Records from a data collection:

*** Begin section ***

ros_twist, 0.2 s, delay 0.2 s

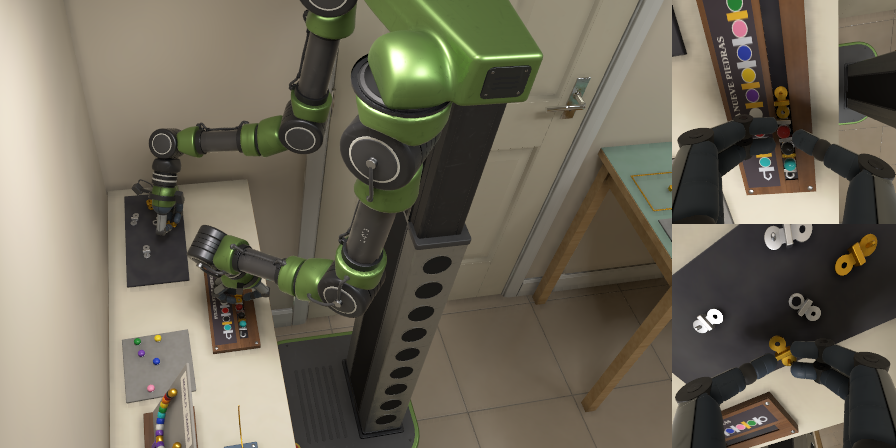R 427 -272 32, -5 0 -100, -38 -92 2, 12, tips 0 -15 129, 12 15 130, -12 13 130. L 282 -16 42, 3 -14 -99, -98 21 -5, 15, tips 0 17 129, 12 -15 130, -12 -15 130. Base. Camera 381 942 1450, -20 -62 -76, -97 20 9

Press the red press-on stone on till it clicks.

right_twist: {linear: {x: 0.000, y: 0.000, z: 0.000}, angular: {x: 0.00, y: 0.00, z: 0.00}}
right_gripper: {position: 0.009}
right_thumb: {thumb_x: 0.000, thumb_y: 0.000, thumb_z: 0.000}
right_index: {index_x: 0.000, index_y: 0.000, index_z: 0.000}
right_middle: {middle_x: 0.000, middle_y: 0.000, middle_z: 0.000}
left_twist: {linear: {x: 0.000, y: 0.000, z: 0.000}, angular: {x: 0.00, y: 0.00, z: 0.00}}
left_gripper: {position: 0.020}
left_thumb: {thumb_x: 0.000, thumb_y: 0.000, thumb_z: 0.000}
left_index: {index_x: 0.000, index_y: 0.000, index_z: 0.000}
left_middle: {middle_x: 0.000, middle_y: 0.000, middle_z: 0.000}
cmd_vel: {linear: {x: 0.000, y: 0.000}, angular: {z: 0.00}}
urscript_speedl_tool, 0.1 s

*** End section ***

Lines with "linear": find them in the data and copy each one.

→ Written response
right_twist: {linear: {x: 0.000, y: 0.000, z: 0.000}, angular: {x: 0.00, y: 0.00, z: 0.00}}
left_twist: {linear: {x: 0.000, y: 0.000, z: 0.000}, angular: {x: 0.00, y: 0.00, z: 0.00}}
cmd_vel: {linear: {x: 0.000, y: 0.000}, angular: {z: 0.00}}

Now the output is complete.